American Graffiti was George Lucas’ love letter to the teenage life in the 1960s. Feeling the need to do the same for his childhood experience, in 1993 Richard Linklater made Dazed and Confused, which followed a bunch of teenagers during their last day of high school in 1970s Austin Texas. In addition to a similar concept, Linklater’s film also features many actors in their early days who would later find varying degrees of success in much bigger films. You have Milla Jovovich who would later become the world’s best-known zombie killer with the Resident Evil franchise and Matthew McConaughey who would eventually win an Academy Award for Best Actor. Not bad considering his signature line in the movie is: "That's what I love about these high school girls, man. I get older, they stay the same age."

The movie perfectly captures the high school experience no matter the decade, yet watching it for the first time it really made me feel like I missed out a lot. True, they probably partied a lot harder in the 70s, but since most of the high schools I attended were in South America I didn’t attend a lot of wild parties. My last day of high school was at a school in Quebec City and I had only been there a year, so unlike the characters in Dazed and Confused I didn’t have life-long friends I could go out and party with at the end of the end. By the time I rented the movie while living at the University of Sherbrooke I thought I had definitely missed the boat. Then again, that’s one of the advantages of movies: they allow you to see things you don’t usually see, in this case high school hazing rituals.

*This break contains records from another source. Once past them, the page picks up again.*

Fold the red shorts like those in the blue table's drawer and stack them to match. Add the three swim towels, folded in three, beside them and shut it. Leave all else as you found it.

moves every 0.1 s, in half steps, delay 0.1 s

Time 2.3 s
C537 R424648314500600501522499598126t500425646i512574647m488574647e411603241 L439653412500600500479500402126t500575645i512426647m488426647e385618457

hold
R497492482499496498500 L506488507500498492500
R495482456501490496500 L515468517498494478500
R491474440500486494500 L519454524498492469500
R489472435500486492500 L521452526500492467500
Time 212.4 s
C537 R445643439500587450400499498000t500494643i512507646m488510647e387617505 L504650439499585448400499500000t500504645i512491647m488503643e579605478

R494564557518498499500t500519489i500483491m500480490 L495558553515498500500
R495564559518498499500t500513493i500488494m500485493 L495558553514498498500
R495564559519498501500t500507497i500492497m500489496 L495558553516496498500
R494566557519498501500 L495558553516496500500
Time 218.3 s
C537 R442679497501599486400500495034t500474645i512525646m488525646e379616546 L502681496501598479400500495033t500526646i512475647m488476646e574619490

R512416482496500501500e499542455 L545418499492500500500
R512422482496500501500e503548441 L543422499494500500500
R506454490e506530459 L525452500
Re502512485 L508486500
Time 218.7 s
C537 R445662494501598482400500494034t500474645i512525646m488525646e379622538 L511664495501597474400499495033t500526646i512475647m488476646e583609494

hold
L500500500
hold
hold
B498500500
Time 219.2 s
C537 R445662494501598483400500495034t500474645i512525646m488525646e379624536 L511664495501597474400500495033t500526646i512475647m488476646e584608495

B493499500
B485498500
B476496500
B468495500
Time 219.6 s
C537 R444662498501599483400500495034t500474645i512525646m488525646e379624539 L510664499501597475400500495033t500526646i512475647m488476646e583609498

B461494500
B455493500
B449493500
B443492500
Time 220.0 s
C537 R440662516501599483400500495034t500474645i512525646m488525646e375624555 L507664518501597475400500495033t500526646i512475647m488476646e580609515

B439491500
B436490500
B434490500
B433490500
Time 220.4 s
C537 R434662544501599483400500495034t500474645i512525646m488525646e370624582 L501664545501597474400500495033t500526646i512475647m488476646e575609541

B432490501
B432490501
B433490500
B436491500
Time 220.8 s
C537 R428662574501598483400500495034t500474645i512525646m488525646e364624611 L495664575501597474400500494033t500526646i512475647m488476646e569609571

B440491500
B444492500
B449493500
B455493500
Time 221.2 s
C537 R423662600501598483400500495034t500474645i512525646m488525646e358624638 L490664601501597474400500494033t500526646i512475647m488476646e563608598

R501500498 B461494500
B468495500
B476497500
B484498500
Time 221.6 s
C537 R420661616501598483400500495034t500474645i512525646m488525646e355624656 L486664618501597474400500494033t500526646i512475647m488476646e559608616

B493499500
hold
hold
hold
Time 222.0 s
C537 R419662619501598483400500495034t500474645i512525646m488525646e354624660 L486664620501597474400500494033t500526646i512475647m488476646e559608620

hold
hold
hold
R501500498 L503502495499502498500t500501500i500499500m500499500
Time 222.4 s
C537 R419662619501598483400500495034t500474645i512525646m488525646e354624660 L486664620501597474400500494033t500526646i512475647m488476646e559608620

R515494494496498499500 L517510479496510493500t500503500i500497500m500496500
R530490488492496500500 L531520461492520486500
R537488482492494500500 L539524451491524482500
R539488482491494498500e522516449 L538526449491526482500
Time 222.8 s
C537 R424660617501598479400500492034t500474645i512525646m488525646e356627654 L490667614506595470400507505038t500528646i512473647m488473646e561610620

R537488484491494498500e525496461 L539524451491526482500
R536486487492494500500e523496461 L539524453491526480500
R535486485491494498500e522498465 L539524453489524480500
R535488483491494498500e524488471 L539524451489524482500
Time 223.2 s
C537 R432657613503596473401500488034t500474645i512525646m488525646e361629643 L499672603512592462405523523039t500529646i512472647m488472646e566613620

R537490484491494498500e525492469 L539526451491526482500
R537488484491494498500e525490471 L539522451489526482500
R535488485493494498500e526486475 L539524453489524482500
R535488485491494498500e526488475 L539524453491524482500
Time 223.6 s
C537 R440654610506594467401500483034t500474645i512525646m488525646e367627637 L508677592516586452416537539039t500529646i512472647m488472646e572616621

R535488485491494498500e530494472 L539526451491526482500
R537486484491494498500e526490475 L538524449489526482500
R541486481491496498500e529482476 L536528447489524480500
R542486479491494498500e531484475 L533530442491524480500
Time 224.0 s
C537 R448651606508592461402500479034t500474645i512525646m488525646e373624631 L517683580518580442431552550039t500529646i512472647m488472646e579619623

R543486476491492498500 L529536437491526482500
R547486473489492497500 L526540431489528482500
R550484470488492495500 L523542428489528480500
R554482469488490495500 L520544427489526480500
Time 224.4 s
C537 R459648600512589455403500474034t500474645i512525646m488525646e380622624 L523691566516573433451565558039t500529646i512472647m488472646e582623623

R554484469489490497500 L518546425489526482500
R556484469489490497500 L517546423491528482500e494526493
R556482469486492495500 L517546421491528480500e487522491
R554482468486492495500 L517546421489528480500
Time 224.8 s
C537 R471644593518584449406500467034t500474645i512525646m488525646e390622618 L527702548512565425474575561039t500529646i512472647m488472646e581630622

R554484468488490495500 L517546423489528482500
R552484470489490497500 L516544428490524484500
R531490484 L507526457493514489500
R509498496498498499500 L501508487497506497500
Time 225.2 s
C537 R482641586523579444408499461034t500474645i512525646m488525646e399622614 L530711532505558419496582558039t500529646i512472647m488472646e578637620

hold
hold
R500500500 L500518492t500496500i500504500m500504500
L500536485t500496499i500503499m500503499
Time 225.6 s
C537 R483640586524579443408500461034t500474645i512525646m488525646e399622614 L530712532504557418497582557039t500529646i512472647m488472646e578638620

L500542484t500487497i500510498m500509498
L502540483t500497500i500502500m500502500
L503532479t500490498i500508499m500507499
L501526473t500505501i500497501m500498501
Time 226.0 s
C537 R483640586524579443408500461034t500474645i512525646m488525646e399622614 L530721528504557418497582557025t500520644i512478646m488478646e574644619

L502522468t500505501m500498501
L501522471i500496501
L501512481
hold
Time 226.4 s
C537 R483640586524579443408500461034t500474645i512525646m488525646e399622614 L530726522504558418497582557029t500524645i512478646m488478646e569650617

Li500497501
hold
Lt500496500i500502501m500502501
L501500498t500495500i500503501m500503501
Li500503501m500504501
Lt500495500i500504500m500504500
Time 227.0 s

The hazing scenes are taken quite seriously at Lee High School, even for the girls courtesy of Senior Darla Marks (Parker Posey) who relishes at the chance to cover the Freshmen with condiments and making them propose to the boys. On the other hand boys Mitch Kramer (Wiley Wiggins) and his friend Carl Burnett (Esteban Powell) want to avoid hazing at all cost. To do so they have to evade Fred O’Bannion (Ben Affleck) who is repeating his senior year and would delight to spank their bottoms with a paddle. They find temporary refuge at Carl’s house, which is guarded by his shotgun-totting mother. This is Texas after all.  

This being the last day of school the plan is to go out and have fun, and if booze and drugs are present, all the better. The drug part might become complicated for the school’s star football player Randall “Pink” Floyd (Jason London) who has been asked to sign a pledge promising not to take drugs during the summer or do anything else that might jeopardize the next championship season. That goes against the plans of every kid in the town who just want to spend the evening cruising, playing baseball mailbox, going to a drive-in, and drinking copious amounts of alcohol in a field. Some of these activities, such as going cruising around town, are probably not done by teens today but the intent is still the same: to be living as much as possible while you’re young.

Then there is the music, which still holds up decades later. As the bell rings unleashing the students into the hallways for the very last time that year, is there a more perfect song to play than Alice Cooper’s School’s Out for Summer? Between Rock and Roll All Nite by KISS, Slow Ride by Foghat, and Highway Star by Deep Purple, the album is a time capsule of a decade, much like the movie itself.


Between American Graffiti, Dazed and Confused, and Fast Times at Ridgemont High it seems every decade has its iconic high school movie, so I think it’s about time somebody got started on making one about the 1990s. And no, American Pie doesn’t count. That is set in the very late 90s and I think we can do better than a guy sticking his dick in a pie.